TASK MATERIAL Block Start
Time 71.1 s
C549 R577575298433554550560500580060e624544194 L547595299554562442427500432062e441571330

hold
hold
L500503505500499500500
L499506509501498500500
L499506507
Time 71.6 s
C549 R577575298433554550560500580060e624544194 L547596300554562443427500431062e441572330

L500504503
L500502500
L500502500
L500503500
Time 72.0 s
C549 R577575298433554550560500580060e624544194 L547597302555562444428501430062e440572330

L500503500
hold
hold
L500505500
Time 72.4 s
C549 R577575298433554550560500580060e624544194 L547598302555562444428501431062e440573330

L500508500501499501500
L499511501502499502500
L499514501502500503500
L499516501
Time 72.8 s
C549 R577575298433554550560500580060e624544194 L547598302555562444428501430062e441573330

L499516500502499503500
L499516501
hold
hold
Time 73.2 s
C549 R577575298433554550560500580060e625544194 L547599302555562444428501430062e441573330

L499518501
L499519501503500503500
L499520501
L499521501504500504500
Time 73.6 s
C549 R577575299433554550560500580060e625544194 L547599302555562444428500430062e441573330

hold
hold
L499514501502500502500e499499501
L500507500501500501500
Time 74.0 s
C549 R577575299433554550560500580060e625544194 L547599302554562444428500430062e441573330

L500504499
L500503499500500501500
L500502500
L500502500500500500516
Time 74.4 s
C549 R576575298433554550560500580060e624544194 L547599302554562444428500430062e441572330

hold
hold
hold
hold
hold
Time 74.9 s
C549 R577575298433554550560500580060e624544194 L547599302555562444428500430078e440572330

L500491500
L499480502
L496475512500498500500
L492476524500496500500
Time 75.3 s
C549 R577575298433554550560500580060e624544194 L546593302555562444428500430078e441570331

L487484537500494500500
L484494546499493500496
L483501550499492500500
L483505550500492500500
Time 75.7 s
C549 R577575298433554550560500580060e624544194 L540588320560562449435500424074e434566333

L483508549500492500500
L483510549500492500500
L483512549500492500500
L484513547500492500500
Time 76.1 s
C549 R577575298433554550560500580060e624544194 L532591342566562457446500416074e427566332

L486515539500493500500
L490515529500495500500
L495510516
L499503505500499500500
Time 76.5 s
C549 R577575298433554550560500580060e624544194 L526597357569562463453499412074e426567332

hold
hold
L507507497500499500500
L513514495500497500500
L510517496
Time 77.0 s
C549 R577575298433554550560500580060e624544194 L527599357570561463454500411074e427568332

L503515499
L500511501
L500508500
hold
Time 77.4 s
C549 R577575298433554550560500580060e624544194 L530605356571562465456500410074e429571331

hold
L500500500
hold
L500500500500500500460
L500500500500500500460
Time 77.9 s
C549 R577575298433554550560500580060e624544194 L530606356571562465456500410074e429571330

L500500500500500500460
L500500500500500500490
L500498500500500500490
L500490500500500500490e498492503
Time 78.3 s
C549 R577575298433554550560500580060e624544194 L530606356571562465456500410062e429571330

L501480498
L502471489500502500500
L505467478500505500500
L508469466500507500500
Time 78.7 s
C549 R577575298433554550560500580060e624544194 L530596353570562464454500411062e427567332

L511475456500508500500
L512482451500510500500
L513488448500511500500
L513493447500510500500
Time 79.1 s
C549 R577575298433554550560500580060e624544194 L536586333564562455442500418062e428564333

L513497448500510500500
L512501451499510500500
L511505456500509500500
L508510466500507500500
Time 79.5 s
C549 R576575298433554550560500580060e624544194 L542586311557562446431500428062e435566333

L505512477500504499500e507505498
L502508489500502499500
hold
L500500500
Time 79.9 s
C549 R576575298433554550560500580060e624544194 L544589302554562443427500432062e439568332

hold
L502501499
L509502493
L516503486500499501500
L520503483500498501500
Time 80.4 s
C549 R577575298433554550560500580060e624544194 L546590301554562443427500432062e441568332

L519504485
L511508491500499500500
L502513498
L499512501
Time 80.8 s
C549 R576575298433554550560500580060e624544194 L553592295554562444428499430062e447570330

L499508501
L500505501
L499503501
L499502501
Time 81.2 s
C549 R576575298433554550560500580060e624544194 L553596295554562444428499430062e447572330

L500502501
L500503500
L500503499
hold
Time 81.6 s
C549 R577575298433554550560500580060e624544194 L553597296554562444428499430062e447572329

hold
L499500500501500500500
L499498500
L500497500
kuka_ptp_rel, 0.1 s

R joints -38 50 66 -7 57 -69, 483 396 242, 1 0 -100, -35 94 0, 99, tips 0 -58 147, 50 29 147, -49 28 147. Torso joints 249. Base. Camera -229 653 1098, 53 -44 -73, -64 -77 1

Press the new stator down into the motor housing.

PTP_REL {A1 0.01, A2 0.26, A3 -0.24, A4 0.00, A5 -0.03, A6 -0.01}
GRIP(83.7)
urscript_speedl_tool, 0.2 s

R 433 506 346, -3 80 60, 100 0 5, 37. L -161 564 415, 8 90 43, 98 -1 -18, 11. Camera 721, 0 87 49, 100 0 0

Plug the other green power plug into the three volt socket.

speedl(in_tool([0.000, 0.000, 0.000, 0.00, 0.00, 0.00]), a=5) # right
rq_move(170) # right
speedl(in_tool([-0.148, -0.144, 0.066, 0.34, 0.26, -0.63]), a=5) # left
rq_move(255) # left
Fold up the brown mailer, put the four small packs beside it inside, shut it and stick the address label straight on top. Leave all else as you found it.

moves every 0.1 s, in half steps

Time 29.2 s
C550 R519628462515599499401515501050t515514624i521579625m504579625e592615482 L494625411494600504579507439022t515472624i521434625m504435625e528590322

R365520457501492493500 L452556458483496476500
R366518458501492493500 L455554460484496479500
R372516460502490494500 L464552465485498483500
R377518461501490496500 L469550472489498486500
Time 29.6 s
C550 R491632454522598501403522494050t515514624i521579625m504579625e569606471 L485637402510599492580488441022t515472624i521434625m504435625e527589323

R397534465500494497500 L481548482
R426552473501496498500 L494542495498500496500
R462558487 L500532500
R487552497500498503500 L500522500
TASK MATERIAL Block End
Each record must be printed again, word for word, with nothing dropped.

Time 71.1 s
C549 R577575298433554550560500580060e624544194 L547595299554562442427500432062e441571330

hold
hold
L500503505500499500500
L499506509501498500500
L499506507
Time 71.6 s
C549 R577575298433554550560500580060e624544194 L547596300554562443427500431062e441572330

L500504503
L500502500
L500502500
L500503500
Time 72.0 s
C549 R577575298433554550560500580060e624544194 L547597302555562444428501430062e440572330

L500503500
hold
hold
L500505500
Time 72.4 s
C549 R577575298433554550560500580060e624544194 L547598302555562444428501431062e440573330

L500508500501499501500
L499511501502499502500
L499514501502500503500
L499516501
Time 72.8 s
C549 R577575298433554550560500580060e624544194 L547598302555562444428501430062e441573330

L499516500502499503500
L499516501
hold
hold
Time 73.2 s
C549 R577575298433554550560500580060e625544194 L547599302555562444428501430062e441573330

L499518501
L499519501503500503500
L499520501
L499521501504500504500
Time 73.6 s
C549 R577575299433554550560500580060e625544194 L547599302555562444428500430062e441573330

hold
hold
L499514501502500502500e499499501
L500507500501500501500
Time 74.0 s
C549 R577575299433554550560500580060e625544194 L547599302554562444428500430062e441573330

L500504499
L500503499500500501500
L500502500
L500502500500500500516
Time 74.4 s
C549 R576575298433554550560500580060e624544194 L547599302554562444428500430062e441572330

hold
hold
hold
hold
hold
Time 74.9 s
C549 R577575298433554550560500580060e624544194 L547599302555562444428500430078e440572330

L500491500
L499480502
L496475512500498500500
L492476524500496500500
Time 75.3 s
C549 R577575298433554550560500580060e624544194 L546593302555562444428500430078e441570331

L487484537500494500500
L484494546499493500496
L483501550499492500500
L483505550500492500500
Time 75.7 s
C549 R577575298433554550560500580060e624544194 L540588320560562449435500424074e434566333

L483508549500492500500
L483510549500492500500
L483512549500492500500
L484513547500492500500
Time 76.1 s
C549 R577575298433554550560500580060e624544194 L532591342566562457446500416074e427566332

L486515539500493500500
L490515529500495500500
L495510516
L499503505500499500500
Time 76.5 s
C549 R577575298433554550560500580060e624544194 L526597357569562463453499412074e426567332

hold
hold
L507507497500499500500
L513514495500497500500
L510517496
Time 77.0 s
C549 R577575298433554550560500580060e624544194 L527599357570561463454500411074e427568332

L503515499
L500511501
L500508500
hold
Time 77.4 s
C549 R577575298433554550560500580060e624544194 L530605356571562465456500410074e429571331

hold
L500500500
hold
L500500500500500500460
L500500500500500500460
Time 77.9 s
C549 R577575298433554550560500580060e624544194 L530606356571562465456500410074e429571330

L500500500500500500460
L500500500500500500490
L500498500500500500490
L500490500500500500490e498492503
Time 78.3 s
C549 R577575298433554550560500580060e624544194 L530606356571562465456500410062e429571330

L501480498
L502471489500502500500
L505467478500505500500
L508469466500507500500
Time 78.7 s
C549 R577575298433554550560500580060e624544194 L530596353570562464454500411062e427567332

L511475456500508500500
L512482451500510500500
L513488448500511500500
L513493447500510500500
Time 79.1 s
C549 R577575298433554550560500580060e624544194 L536586333564562455442500418062e428564333

L513497448500510500500
L512501451499510500500
L511505456500509500500
L508510466500507500500
Time 79.5 s
C549 R576575298433554550560500580060e624544194 L542586311557562446431500428062e435566333

L505512477500504499500e507505498
L502508489500502499500
hold
L500500500
Time 79.9 s
C549 R576575298433554550560500580060e624544194 L544589302554562443427500432062e439568332

hold
L502501499
L509502493
L516503486500499501500
L520503483500498501500
Time 80.4 s
C549 R577575298433554550560500580060e624544194 L546590301554562443427500432062e441568332

L519504485
L511508491500499500500
L502513498
L499512501
Time 80.8 s
C549 R576575298433554550560500580060e624544194 L553592295554562444428499430062e447570330

L499508501
L500505501
L499503501
L499502501
Time 81.2 s
C549 R576575298433554550560500580060e624544194 L553596295554562444428499430062e447572330

L500502501
L500503500
L500503499
hold
Time 81.6 s
C549 R577575298433554550560500580060e624544194 L553597296554562444428499430062e447572329

hold
L499500500501500500500
L499498500
L500497500
kuka_ptp_rel, 0.1 s

R joints -38 50 66 -7 57 -69, 483 396 242, 1 0 -100, -35 94 0, 99, tips 0 -58 147, 50 29 147, -49 28 147. Torso joints 249. Base. Camera -229 653 1098, 53 -44 -73, -64 -77 1

Press the new stator down into the motor housing.

PTP_REL {A1 0.01, A2 0.26, A3 -0.24, A4 0.00, A5 -0.03, A6 -0.01}
GRIP(83.7)
urscript_speedl_tool, 0.2 s

R 433 506 346, -3 80 60, 100 0 5, 37. L -161 564 415, 8 90 43, 98 -1 -18, 11. Camera 721, 0 87 49, 100 0 0

Plug the other green power plug into the three volt socket.

speedl(in_tool([0.000, 0.000, 0.000, 0.00, 0.00, 0.00]), a=5) # right
rq_move(170) # right
speedl(in_tool([-0.148, -0.144, 0.066, 0.34, 0.26, -0.63]), a=5) # left
rq_move(255) # left
Fold up the brown mailer, put the four small packs beside it inside, shut it and stick the address label straight on top. Leave all else as you found it.

moves every 0.1 s, in half steps

Time 29.2 s
C550 R519628462515599499401515501050t515514624i521579625m504579625e592615482 L494625411494600504579507439022t515472624i521434625m504435625e528590322

R365520457501492493500 L452556458483496476500
R366518458501492493500 L455554460484496479500
R372516460502490494500 L464552465485498483500
R377518461501490496500 L469550472489498486500
Time 29.6 s
C550 R491632454522598501403522494050t515514624i521579625m504579625e569606471 L485637402510599492580488441022t515472624i521434625m504435625e527589323

R397534465500494497500 L481548482
R426552473501496498500 L494542495498500496500
R462558487 L500532500
R487552497500498503500 L500522500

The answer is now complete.